3.3 Six patients with VUS variants

In addition to P/LP variants, six patients (P28-P33) had VUS variants (Table 1, Table 2). P28 had one VUS in gene PLCG2 associated with autosomal dominant autoinflammation disease (MIM# 614878), and the patient presented interstitial pneumonitis, impaired B cell memory cells, and recurrent infection. P29 had one VUS in gene PHOX2B related to autosomal dominant central hypoventilation syndrome (MIM# 209880) and he presented idiopathic respiratory distress syndrome, alveolar hypoventilation, and shallow breathing. The patient also had one VUS in DSP related to autosomal dominant arrhythmogenic right ventricular dysplasia 8 (MIM# 607450), dilated cardiomyopathy (MIM# 615821), and keratosis palmoplantaris striata II (MIM# 621908), and he presented congenital heart defects. P30 had one VUS in gene PARN related to autosomal dominant pulmonary fibrosis and/or bone marrow failure (MIM# 616371). She manifested pulmonary fibrosis, immunodeficiency, and anemia. P31 had one VUS in gene MYH6 related to the atrial septal defect (MIM# 614089), autosomal dominant dilated cardiomyopathy (MIM# 613252), and hypertrophic cardiomyopathy (MIM# 613251). The patient presented ventricular septal defect and patent foramen ovale. P32 had one VUS in gene VCP related to autosomal dominant inclusion body myopathy with early-onset Paget disease and frontotemporal dementia (MIM# 167320). The patient presented muscle weakness, dysphagia, dyspnea, and motor neuron dysfunction. He also had one VUS in SCN5A. P33 had compound heterozygous variants in gene ABCC2, and one is likely pathogenic and the other is VUS. ABCC2 is related to autosomal recessive Dubin–Johnson syndrome. The patient manifested cholestasis, jaundice, and conjugated hyperbilirubinemia. These VUS-associated genes can primarily explain the phenotypes of five patients (P28, P29, P31–P33). As the lack of the DNA samples of their parents, whether these variants were de novo could not be determined. Their pathogenicity needs to be further investigated.

3.4 Phenotype characteristics of patients with genetic findings

Of the 33 patients with genetic findings, 24 (72.7%) patients died, and nine (27.3%) survived (Figure 1). Of the 27 patients who received a genetic diagnosis with P/LP variants, the genotypes explained the primary clinical phenotypes of 26 patients (78.8%, 26/33). In which, 13 (50%, 13/26) patients were complicated by severe infection and 10 were deceased. Only P14 and P15 with ACAT1 gene variants and P8 with CNV were surviving. Six patients (P2, P3, P10, P11, P22, P24) had phenotypes apart from the related phenotypes of the identified genetic diseases (Table 1). For example, P2 had an inguinal hernia and hydrocele testis, in addition to interstitial lung and liver disease caused by compound heterozygous mutation in the MARS1 gene.

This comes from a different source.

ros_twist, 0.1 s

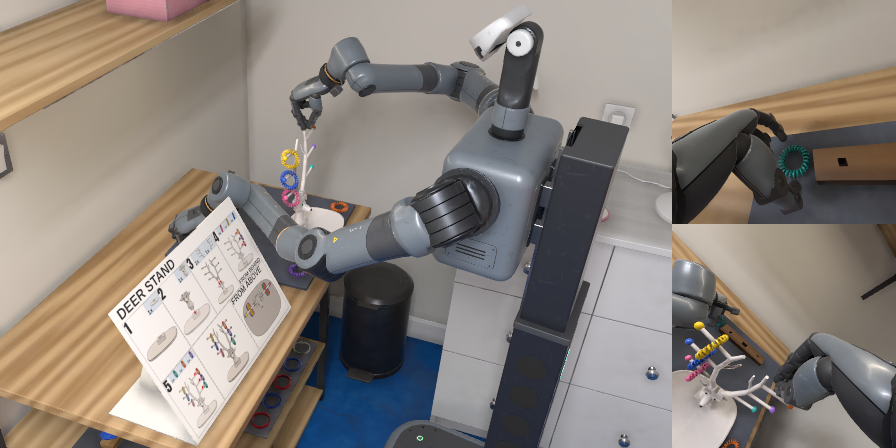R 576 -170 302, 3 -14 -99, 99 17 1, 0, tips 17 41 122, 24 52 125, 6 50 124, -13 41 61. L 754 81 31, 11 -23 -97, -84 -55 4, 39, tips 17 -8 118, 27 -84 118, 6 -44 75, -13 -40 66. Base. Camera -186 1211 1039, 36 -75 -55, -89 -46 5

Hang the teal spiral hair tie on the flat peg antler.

In the six patients (P4, P7, P12, P25, P26, P27) who received a genetic diagnosis, their phenotypes could be partially explained by the identified genotypes. They all had severe infections. P4, P12, P25, and P27 had additional features apart from the identified genetic diseases. P4, P7, and P26 were deceased finally. In the six patients with VUS findings, only P31 was surviving with MYH6 variant accompanied pneumonia. Others died complicated by severe infection.

Overall, near half of the 27 patients with a genetic diagnosis had respiratory defects (44.4%) or severe pneumonia (48.1%) (Table S1). Nineteen patients (70.4%) had severe infections and 13 of them died (68.4%) (Table S4). Ten patients have phenotypes unexplained by the identified genotypes. Nineteen patients died finally.